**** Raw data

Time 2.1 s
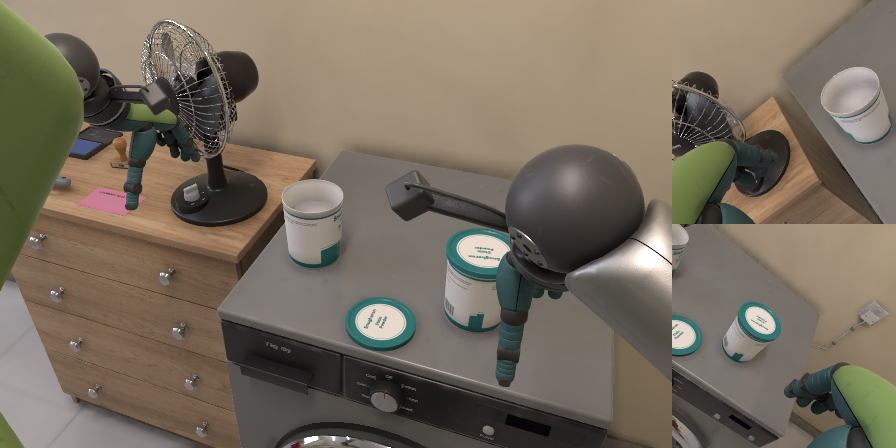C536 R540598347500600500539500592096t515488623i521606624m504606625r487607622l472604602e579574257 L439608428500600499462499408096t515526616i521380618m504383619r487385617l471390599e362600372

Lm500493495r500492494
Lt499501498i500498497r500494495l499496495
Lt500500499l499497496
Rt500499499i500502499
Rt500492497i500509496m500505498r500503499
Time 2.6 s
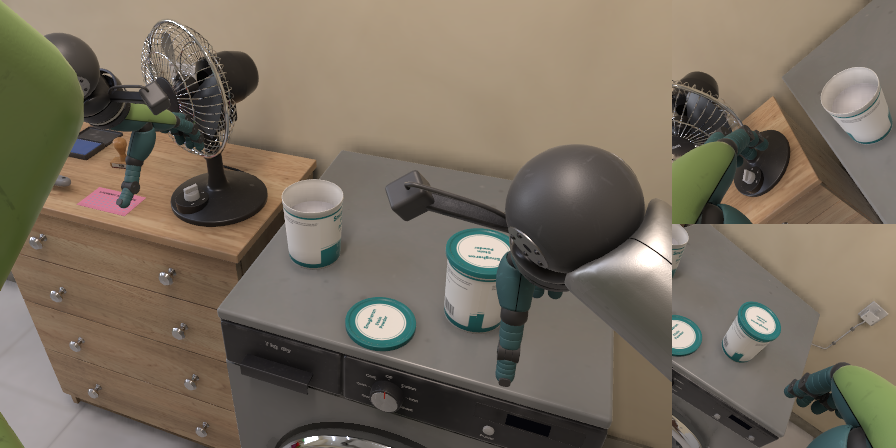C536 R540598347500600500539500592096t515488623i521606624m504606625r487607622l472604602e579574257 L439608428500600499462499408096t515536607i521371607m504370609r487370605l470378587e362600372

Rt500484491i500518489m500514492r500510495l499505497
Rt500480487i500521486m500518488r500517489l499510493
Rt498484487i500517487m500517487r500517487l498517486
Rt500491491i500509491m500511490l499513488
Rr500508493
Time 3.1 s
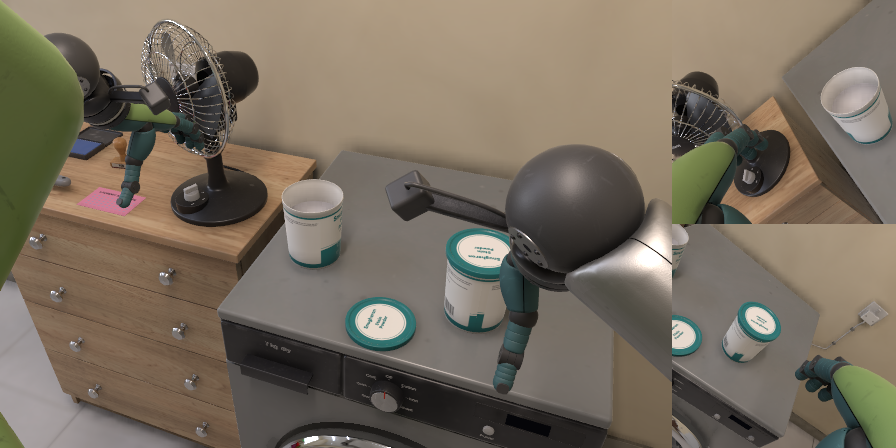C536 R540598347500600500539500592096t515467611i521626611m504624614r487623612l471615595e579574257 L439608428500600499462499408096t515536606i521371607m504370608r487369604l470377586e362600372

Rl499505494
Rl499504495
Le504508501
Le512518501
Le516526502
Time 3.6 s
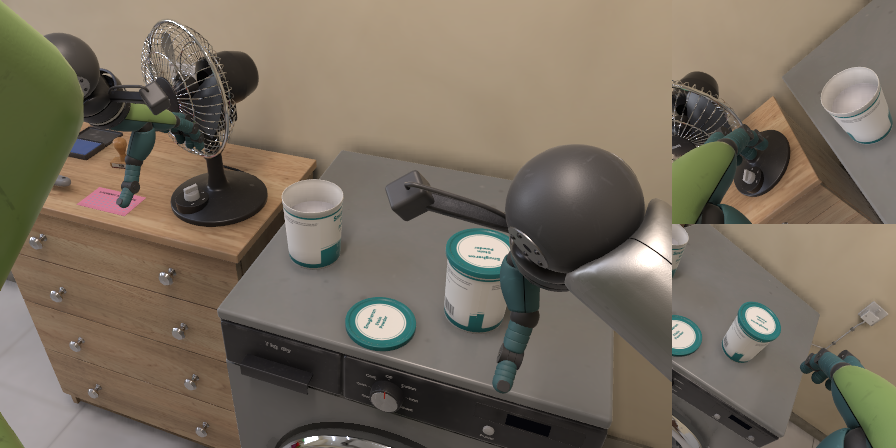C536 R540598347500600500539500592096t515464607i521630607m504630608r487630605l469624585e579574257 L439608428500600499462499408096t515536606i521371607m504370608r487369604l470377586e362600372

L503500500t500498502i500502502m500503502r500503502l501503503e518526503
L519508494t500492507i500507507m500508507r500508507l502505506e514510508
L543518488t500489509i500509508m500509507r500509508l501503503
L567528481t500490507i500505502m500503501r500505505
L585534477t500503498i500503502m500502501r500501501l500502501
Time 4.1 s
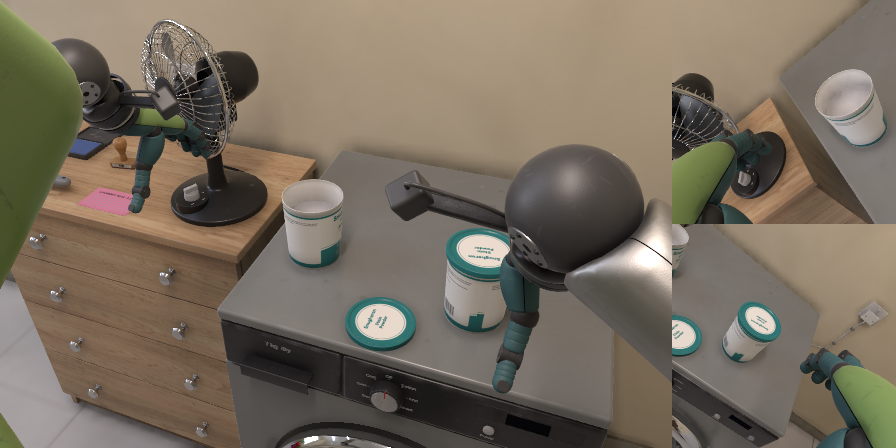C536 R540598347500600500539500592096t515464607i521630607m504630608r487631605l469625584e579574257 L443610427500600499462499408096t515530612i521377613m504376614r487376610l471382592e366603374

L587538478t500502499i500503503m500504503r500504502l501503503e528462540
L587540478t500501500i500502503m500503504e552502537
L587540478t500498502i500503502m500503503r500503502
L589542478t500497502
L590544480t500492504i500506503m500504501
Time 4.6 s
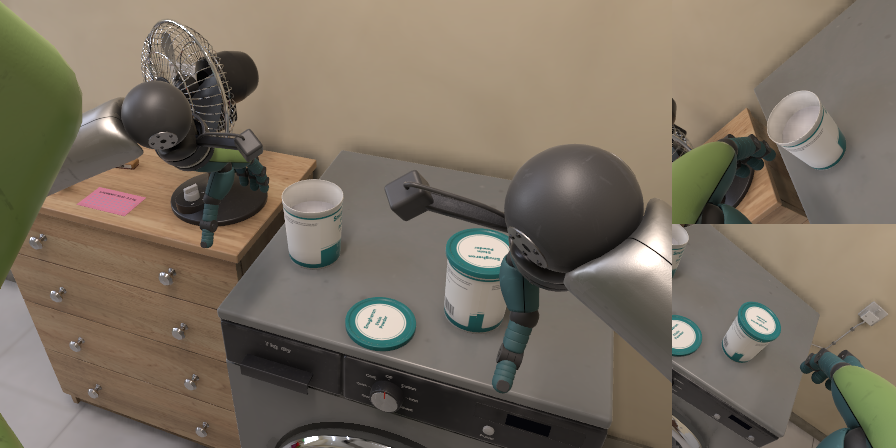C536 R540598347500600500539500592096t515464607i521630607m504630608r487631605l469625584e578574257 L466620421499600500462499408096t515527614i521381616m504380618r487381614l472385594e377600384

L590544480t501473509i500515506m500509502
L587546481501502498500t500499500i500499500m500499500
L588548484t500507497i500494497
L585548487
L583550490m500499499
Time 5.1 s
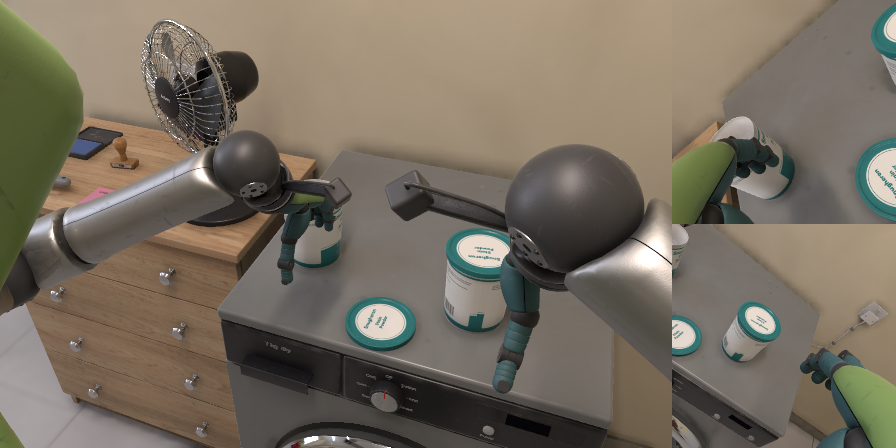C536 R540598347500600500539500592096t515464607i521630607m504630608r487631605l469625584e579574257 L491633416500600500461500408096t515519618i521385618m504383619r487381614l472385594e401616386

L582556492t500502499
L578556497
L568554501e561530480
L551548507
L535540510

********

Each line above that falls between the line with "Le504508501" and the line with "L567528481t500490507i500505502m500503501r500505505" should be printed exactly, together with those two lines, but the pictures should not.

Le504508501
Le512518501
Le516526502
Time 3.6 s
C536 R540598347500600500539500592096t515464607i521630607m504630608r487630605l469624585e579574257 L439608428500600499462499408096t515536606i521371607m504370608r487369604l470377586e362600372

L503500500t500498502i500502502m500503502r500503502l501503503e518526503
L519508494t500492507i500507507m500508507r500508507l502505506e514510508
L543518488t500489509i500509508m500509507r500509508l501503503
L567528481t500490507i500505502m500503501r500505505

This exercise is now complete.